The missing function generator is a gap in the array of electronic test instruments on my bench, and it’s one that maybe isn’t as common a device as it once might have been. My RF needs are served by a venerable Advance signal generator from the 1960s, a lucky find years ago in the back room of Stewart of Reading, but at the bottom end of the spectrum my capabilities are meagre. So why do I need another bench tool?

It’s worth explaining what these devices are, and what their capabilities should be. In simple terms they create a variety of waveforms at a frequency and amplitude defined by their user. In general something described as a signal generator will only produce one waveform such as a sine or a square wave, while a function generator will produce a variety such as sine, square, and sawtooth waves. More accomplished function generators will also allow the production of arbitrary waveforms defined by the user. It is important that these instruments have some level of calibration both in terms of their frequency and the amplitude of their output. It is normal for the output to range from a small fraction of a volt to several volts. How would the FG-100 meet these requirements? Onward to my review of this curiously inexpensive offering.

Noisy as Sin

The package duly arrived, and inside was the unit itself with no power supply or instructions. It is well-presented in an ABS enclosure a little bigger than a pack of cards with a custom front panel for the buttons, LCD, a BNC output, plus a knob for the amplitude on the right hand side. On the left hand side is a power jack to supply the required 5 volts. Handily the jack is the same size and polarity as the one used on older 5 volt Nokia phones, so a rummage through the wall wart box yielded a suitable adapter. I’d have expected the ubiquitous micro-USB in 2018, or at least a USB-to-power-jack cable, but sadly neither were present.

A few transients showing on the 1kHz sine wave.
A few transients showing on the 1kHz sine wave.

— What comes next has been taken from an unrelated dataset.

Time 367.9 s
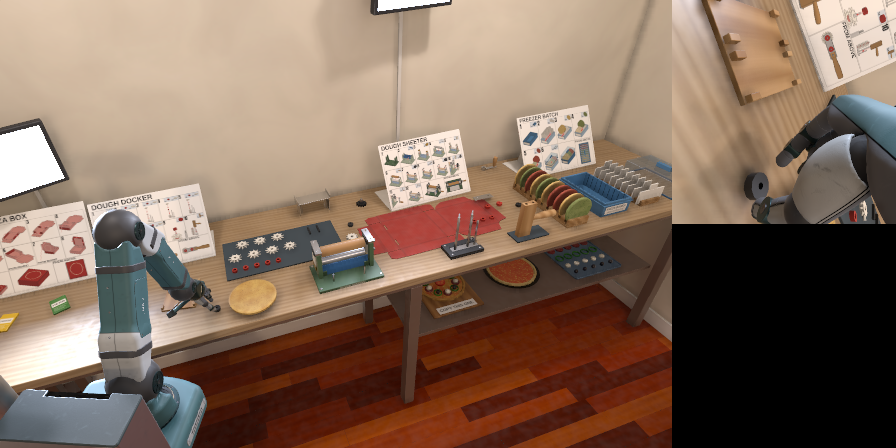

Upon power-up, the display lit up with “Wave: Sine” and “Freq: 100000”, and a flashing cursor in the frequency display. There are two modes to the interface, this one in which the waveform can be set, and another in which they are locked while the generator is running. There is a “Run/stop” button to toggle between the two and enable the output, a “Mode” button to select between sine, square, triangle, sawtooth, and reverse sawtooth waveforms, and a mildly inconvenient three-button interface to select frequency. There is also a switchable filter and a switchable DC offset facility. Unfortunately it has no capacity to remember the last settings used, so it will always start with 100kHz.

Evaluating a signal generator is an exercise largely performed with an oscilloscope, in that a modern ‘scope also contains the functions of a frequency counter and through its FFT capability, a rudimentary spectrum analyser. The FG-100 was hooked up to the trusty Rigol, and it’s worth saying that a variety of different termination resistors were used in these tests and were found to make little difference to their outcomes.

This is a low-frequency generator, so on first activation it was set to 1kHz. There were some visible transients on the waveforms, whichever type was selected. The amplitude was variable from 0 to 24 volts peak-to-peak, and if the DC offset feature was enabled the waveform could be shifted from about -10V to +10V. There is no calibration of any sort upon either offset or amplitude, but all frequencies measured were what the generator claimed it was producing.

At 10kHz that's not a sine, it's a sin!
At 10kHz that’s not a sine, it’s a sin!

As the frequency was increased there appeared visible distortion on the sine waveform, starting above about 5kHz and becoming really pronounced from 10kHz upwards. Looking at the waveform it is similar in appearance to crossover distortion on a poorly designed class B amplifier, though it is seemingly not subject to such treatment. The distortion increases to the point at which all types of supported waveform approximate to a triangle at 50kHz, after which the amplitude tails off.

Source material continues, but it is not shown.